IL SOGNO DI CATERINA- PARTE I^-

Radici & Civiltà

LO BLUNDO CLAUDIA LO BLUNDO CLAUDIA Pubblicato il 21/11/2005
<b>IL SOGNO DI CATERINA</b>- PARTE I^-

IL SOGNO DI CATERINA- PARTE I^-



PARTE I^
Lo sguardo rivolto verso le poltroncine in finta pelle poste a ridosso della parete esterna della sala bar, Caterina camminava con passo insicuro, timorosa di cadere; per la prima volta calzava scarpe bianche estive con esili tacchi, ed i suoi piedi seguivano il battito ritmico ed emozionato del suo cuore mentre si poggiavano sulle assi di legno della tolda della nave mercantile sulla quale si era imbarcata in compagnia di Bruno l’uomo che aveva accettato come futuro marito. Aveva dato un rapido sguardo alla scia bianca e spumeggiante lasciata dalla nave che l’allontanava sempre più dalla propria vita passata; ignorava il suo futuro ma ciò non le interessava molto, per lei era importante essere lì, su quella nave, sul mare che da due giorni la dondolava e la invitava ad affrontare quel viaggio verso destinazioni a lei ignote.

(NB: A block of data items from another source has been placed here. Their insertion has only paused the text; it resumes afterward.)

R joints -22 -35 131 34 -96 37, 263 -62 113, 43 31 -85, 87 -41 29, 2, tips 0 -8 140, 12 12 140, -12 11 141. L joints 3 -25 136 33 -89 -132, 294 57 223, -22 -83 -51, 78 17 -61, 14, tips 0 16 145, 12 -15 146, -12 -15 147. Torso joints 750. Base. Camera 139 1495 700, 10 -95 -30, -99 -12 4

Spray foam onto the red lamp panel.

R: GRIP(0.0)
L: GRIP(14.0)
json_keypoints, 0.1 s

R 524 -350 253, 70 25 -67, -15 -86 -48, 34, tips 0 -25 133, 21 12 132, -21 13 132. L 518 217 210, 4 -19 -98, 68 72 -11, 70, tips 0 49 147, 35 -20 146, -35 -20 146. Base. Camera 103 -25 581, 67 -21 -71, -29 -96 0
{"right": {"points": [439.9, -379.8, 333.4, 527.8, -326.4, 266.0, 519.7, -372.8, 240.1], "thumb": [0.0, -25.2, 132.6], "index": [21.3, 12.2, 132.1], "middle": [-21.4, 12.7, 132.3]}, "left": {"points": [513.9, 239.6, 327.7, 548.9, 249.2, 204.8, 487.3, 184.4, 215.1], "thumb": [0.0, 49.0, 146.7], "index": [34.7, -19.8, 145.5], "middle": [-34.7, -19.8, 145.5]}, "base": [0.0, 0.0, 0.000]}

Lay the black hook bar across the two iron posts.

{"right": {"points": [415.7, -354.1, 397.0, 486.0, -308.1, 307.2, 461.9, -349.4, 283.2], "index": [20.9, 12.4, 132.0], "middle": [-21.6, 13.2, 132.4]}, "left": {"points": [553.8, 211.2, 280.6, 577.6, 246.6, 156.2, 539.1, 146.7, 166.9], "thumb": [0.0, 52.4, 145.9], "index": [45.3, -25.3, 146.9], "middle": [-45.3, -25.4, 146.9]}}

Mentre camminava carezzò la gonna rigonfia dell’abitino nuovo che indossava; era bianco con grandi fiori colorati e con la gonna a palloncino, un modello fuori moda ormai da diversi anni e sorrise al pensiero che, dopo essere riuscita a cucirlo di nascosto, finalmente aveva potuto indossare quel vestito che a casa non avrebbe osato mettere per timore delle critiche che avrebbe ricevuto da zia Giacomina.

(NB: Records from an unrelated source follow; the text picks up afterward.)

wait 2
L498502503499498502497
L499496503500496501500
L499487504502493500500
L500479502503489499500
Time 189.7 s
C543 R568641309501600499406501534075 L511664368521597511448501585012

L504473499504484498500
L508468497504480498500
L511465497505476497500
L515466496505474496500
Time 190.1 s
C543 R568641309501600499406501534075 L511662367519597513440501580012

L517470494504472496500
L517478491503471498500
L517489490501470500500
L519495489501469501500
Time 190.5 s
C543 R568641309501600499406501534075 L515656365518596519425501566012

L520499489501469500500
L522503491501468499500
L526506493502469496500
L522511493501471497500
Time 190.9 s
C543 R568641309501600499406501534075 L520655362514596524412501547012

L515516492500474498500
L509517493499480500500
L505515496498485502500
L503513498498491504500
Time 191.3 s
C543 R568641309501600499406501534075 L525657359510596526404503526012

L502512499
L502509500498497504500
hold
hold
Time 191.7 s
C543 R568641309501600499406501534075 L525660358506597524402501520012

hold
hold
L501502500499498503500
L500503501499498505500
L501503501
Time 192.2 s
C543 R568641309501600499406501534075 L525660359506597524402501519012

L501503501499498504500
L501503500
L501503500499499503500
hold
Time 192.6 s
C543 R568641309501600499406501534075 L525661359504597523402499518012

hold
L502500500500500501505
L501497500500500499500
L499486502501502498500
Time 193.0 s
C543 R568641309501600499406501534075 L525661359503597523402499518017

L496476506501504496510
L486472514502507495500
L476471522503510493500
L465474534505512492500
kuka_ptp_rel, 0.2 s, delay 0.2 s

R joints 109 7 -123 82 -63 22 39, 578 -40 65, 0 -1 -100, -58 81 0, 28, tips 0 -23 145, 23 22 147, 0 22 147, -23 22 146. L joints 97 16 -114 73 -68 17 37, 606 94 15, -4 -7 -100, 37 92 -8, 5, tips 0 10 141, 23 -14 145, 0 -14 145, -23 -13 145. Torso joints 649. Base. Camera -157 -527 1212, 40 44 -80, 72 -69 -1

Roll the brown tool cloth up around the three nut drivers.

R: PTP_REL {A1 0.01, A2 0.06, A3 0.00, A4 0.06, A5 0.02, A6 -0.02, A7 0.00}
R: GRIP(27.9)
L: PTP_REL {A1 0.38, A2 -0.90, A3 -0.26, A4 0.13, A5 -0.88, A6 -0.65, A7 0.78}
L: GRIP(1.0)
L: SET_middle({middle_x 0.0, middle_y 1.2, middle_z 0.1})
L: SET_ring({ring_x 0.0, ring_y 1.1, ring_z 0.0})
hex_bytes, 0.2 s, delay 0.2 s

" Non è un modello adatto a te, sei tanto grassa che con questo vestito sembri una piccola botte! " era sicura che zia Giacomina le avrebbe detto proprio quelle parole per prenderla affettuosamente in giro.


Il ricordo dell’anziana domestica lasciata a casa le fece tornare alla mente la signora Gastaldi, la vecchia signora, defunta da tanti anni, che rimasta vedova di un capitano di marina, benestante e senza figli, l’aveva condotta con sé a Portovenere perché le facesse da figlia, o, come lei aveva finito col pensare, da dama di compagnia.

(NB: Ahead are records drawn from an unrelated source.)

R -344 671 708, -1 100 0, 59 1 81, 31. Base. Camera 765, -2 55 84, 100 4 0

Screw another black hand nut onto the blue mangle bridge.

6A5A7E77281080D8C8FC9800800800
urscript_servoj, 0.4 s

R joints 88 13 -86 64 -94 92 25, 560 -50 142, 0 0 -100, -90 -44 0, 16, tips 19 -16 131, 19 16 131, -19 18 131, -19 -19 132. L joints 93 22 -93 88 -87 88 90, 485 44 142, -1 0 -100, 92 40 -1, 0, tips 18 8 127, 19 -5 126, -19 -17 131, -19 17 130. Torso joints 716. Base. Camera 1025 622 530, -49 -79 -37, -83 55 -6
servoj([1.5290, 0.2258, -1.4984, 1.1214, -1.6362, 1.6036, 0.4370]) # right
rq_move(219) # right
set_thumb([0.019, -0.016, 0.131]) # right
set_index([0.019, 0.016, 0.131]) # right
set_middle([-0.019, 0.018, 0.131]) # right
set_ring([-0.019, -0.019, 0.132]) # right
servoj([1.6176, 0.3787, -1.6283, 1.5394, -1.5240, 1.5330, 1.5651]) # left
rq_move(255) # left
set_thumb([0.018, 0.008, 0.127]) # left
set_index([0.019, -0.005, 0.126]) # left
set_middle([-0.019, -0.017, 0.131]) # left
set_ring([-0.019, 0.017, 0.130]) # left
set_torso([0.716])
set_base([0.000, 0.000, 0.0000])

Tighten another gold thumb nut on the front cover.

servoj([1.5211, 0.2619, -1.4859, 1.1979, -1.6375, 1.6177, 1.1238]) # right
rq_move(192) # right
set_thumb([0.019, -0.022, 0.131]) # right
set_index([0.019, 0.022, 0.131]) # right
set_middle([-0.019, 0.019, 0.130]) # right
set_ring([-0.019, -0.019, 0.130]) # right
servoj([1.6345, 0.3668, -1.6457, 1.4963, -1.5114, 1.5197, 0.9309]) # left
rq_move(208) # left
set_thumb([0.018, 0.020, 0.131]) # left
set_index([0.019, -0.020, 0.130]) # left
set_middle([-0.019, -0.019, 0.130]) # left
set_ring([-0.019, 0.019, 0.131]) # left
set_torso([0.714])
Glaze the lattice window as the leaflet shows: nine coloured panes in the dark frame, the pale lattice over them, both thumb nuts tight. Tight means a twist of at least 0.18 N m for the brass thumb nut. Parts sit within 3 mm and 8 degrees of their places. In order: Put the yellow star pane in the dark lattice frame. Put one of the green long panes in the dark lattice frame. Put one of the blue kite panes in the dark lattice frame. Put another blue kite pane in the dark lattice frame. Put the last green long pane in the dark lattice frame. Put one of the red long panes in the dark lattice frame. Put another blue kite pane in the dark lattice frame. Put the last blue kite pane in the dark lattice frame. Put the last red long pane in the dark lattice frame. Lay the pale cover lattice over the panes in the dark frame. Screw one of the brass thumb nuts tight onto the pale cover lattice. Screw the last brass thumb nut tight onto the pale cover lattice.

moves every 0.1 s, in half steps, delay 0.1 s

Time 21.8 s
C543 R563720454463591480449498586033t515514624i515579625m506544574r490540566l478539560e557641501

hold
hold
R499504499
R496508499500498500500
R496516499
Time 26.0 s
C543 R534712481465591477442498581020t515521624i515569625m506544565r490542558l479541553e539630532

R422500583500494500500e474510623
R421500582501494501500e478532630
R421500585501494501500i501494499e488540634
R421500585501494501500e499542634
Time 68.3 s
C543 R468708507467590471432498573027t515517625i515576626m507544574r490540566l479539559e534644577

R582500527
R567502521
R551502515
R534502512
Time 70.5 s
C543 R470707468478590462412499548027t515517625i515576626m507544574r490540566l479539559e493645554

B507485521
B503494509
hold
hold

Caterina, dopo un ultimo sguardo alla distesa azzurra del mare, sedette su una poltroncina ed emise un profondo sospiro del quale non avrebbe saputo dare spiegazione: avrebbe potuto essere un sospiro di sollievo o di malinconia, di rassegnazione o di speranza. Sapeva che, se l’avesse cercata, Bruno l’avrebbe trovata seduta lì.

Dalla borsa che aveva portato con sé estrasse alcuni gomitoli di lana colorati, ne prese in mano uno color azzurro ed un altro color grigio perla: sorrise lievemente e si soffermò a considerarli mentre nella sua mente prendeva forma il lavoro a maglia che ne avrebbe ricavato.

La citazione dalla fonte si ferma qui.